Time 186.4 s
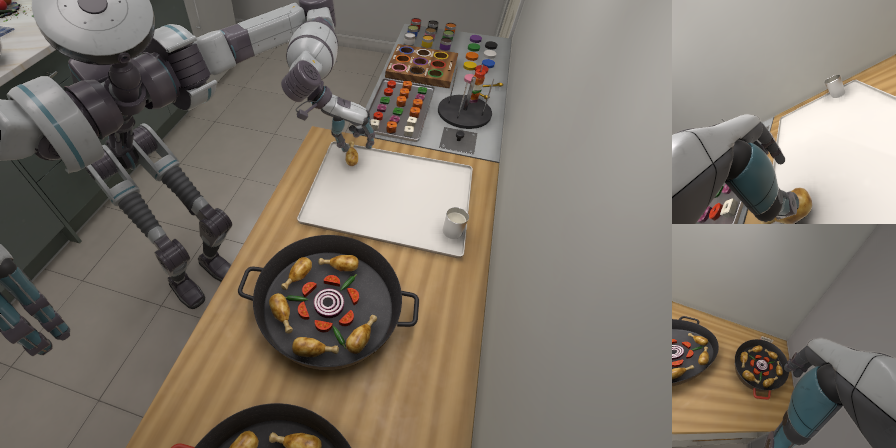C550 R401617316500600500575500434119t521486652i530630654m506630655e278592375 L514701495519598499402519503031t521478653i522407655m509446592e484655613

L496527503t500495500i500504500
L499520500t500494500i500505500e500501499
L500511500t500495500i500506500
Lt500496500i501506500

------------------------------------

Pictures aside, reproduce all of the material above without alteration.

Time 186.4 s
C550 R401617316500600500575500434119t521486652i530630654m506630655e278592375 L514701495519598499402519503031t521478653i522407655m509446592e484655613

L496527503t500495500i500504500
L499520500t500494500i500505500e500501499
L500511500t500495500i500506500
Lt500496500i501506500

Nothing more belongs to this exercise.